Encasillar, poniendo etiquetas a algo o alguien, puede ser a menudo entre injusto o equivocado (según las ganas de atinar que se tengan) hacia esa cosa o persona. Corcho, a mí desde pequeñín, me llamaban «el rarito friki», solo por jugar videojuegos, leer cómics, y apasionarme la evolución del berberecho salvaje en cautividad… Vale, igual conmigo acertaban en un 87% -tirando a la baja-, pero por ejemplo, con algunos juegos, cuesta dar en la diana; un solo par de etiquetas para definir el género al que pertenece un título se puede quedar muy lejos de todo el potencial que guarda. Y este es el caso de la obra que nos ocupa.

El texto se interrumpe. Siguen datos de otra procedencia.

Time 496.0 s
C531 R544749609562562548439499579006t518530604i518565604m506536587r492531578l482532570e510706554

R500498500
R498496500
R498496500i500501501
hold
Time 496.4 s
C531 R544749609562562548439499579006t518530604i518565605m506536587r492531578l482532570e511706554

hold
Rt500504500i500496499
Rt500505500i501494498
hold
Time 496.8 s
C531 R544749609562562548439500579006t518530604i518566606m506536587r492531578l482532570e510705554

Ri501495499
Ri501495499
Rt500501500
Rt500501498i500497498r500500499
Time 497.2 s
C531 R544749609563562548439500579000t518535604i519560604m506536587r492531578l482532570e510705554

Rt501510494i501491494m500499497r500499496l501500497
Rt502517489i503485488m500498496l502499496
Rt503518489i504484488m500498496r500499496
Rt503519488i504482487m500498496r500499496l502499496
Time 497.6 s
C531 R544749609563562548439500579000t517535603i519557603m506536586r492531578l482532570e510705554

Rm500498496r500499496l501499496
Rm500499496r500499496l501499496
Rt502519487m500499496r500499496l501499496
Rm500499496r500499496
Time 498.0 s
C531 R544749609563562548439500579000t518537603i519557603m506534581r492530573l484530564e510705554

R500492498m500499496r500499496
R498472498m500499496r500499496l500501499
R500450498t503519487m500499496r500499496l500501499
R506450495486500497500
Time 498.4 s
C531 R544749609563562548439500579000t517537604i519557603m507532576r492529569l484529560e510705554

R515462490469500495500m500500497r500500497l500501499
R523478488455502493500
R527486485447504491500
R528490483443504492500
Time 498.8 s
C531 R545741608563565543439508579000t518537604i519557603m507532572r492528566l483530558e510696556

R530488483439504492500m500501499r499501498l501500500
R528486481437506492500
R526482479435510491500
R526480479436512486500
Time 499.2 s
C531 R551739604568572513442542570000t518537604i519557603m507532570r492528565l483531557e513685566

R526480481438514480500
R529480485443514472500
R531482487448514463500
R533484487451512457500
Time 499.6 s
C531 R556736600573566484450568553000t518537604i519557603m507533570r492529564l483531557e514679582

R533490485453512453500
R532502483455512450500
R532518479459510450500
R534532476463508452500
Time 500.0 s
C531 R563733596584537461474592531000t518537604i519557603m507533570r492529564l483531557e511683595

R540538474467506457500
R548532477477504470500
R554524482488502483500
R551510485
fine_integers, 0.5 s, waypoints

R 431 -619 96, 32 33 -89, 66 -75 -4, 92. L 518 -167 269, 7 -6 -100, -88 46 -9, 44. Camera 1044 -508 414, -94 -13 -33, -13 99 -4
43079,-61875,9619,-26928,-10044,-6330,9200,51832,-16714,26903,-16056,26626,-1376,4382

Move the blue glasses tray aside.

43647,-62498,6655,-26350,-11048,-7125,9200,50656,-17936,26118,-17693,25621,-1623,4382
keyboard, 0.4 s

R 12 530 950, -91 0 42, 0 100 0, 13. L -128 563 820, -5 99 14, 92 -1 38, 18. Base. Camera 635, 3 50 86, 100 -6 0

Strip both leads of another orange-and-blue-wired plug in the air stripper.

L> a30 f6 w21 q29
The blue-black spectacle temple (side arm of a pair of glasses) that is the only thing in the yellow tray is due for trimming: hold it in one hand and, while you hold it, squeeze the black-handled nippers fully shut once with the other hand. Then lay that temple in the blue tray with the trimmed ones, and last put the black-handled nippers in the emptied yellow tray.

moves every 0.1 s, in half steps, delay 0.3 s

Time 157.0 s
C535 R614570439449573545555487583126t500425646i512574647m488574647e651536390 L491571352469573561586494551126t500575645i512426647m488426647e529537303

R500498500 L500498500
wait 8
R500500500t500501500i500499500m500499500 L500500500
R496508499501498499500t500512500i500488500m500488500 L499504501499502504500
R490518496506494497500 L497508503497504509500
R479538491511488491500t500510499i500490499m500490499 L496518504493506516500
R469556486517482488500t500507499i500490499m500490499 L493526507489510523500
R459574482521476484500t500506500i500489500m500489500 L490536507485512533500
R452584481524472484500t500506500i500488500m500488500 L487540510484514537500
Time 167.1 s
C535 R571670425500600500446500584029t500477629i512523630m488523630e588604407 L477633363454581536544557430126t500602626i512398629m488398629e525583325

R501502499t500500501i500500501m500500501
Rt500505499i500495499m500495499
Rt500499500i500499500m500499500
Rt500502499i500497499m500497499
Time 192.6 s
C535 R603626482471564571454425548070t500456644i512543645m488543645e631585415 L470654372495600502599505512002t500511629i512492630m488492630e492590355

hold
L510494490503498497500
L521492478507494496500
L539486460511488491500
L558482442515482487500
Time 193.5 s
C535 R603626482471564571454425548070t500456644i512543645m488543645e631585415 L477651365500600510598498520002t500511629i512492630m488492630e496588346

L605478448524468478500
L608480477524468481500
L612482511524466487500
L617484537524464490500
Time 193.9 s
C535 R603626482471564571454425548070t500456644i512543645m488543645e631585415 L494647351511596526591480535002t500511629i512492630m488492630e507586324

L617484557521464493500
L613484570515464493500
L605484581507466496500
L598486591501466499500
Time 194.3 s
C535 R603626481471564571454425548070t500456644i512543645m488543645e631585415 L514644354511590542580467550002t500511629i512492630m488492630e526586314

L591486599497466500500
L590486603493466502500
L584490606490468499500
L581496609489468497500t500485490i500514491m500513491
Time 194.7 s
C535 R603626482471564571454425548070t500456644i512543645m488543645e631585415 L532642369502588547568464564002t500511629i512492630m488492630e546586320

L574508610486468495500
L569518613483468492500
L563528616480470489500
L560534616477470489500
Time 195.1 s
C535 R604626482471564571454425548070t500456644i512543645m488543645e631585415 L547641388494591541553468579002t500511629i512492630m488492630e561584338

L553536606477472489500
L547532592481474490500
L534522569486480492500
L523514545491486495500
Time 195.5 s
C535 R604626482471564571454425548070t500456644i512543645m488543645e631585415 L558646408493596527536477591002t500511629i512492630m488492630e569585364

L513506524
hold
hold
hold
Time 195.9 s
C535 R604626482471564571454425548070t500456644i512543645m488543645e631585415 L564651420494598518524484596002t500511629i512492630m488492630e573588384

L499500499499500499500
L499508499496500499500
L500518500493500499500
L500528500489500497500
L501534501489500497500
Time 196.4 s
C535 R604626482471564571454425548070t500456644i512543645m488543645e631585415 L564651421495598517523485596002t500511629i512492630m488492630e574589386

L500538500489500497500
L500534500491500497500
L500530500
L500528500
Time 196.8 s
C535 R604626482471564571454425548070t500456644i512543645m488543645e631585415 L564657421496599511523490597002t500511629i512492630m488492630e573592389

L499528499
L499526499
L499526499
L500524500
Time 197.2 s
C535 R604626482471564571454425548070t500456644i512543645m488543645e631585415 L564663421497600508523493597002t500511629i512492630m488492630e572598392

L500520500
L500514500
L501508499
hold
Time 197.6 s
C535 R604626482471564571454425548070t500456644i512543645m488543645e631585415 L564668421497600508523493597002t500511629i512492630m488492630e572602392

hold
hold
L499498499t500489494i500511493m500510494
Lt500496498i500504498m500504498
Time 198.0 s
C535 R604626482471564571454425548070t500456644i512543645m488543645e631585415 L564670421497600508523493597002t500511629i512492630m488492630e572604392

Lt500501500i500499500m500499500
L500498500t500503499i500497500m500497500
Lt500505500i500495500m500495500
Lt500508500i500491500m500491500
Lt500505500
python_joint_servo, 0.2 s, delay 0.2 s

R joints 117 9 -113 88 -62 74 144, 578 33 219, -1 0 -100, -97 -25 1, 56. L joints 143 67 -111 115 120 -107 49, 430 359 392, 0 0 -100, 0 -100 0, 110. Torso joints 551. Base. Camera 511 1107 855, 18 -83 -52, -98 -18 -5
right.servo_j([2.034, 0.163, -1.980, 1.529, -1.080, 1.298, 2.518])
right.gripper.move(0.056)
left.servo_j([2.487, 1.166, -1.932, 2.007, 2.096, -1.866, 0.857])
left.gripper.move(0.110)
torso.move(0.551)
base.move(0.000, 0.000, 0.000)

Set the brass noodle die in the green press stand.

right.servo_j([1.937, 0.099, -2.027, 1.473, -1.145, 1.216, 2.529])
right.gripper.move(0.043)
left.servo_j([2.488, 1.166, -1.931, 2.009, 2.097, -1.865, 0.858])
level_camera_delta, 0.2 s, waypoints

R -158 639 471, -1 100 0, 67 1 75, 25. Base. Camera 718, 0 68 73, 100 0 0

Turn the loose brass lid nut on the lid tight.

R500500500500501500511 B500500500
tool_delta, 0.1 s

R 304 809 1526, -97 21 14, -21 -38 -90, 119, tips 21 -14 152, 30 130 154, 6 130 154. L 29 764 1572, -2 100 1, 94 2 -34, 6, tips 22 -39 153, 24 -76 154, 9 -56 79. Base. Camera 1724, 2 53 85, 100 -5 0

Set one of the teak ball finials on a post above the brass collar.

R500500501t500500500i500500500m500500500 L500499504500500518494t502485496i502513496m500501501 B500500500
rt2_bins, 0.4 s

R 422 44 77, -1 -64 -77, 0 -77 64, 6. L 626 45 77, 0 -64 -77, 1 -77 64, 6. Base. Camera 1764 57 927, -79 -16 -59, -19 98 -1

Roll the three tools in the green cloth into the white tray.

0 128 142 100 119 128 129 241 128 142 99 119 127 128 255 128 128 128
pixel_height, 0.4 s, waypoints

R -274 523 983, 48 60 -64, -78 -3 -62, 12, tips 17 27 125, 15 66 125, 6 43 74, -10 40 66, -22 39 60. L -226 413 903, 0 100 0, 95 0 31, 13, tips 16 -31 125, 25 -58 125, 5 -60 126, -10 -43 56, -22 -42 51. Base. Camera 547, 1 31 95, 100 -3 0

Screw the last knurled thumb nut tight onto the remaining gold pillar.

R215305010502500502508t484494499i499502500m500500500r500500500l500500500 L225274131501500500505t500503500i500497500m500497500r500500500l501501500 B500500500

¿La naturaleza es tan sabia que las rosas son rojas para que no se les note la sangre al pincharte con sus espinas?
¿Es Wings of Endless un juego de rol? Por supuesto ¿En clave de acción? Clarísimamente ¿Tiene plataformeo por doquier? Saltos a porrillo, correcto ¿Pero también es exploración en 2D a lo vania? Pues mira, afirmativo… ¿Lo llamamos entonces «Action-RPG» o «metroidvania rolero» y nos quedamos tan anchos? Para nada, sería injusto intentar definir así Wing of Endless, catalogándolo con tal simpleza. Además, su deliciosa mixtura jugable tiene un mérito enorme, pues es obra de un solo-dev uruguayo, Diego Méndez (IsocaGames). Contando, ya a este lado del charco, con Jandusoft como publisher y Tesura para el lanzamiento y la distribución en físico, ya está en nuestras tiendas este título; toca explicar todas sus bondades. Oh, y quedaos hasta el final, tal vez conseguimos que nos cojan el teléfono -dramatización- más allá del Océano Atlántico…
El mejor cazarrecompensas, si mucho no lo piensas
Nuestra historia arranca con un joven aventurero saltando y corriendo por el bosque, mientras van pasando los -escuetos- créditos. El mancebo, llamado Hariku, será nuestro héroe controlable principal -que no único-, y se cree el mejor cazarrecompensas del mundo mundial… Aunque igual le falta algo de experiencia en tareas correosas, a la par que le sobra banalidad. Nuestro pelín creído protagonista tiene un nuevo encargo, encontrar/transportar una mercancía, y se dirige a las ruinas de un templo como le ha sido indicado. Las recorrerá ya bajo nuestro mando, siendo esta zona inicial una especie de tutorial interactivo para hacernos con los controles, hasta que encuentra (y libera) a la primera parte de su asignación: un buho parlanchín; con algo de mala uva, y un aparente trastorno de identidad disociativo.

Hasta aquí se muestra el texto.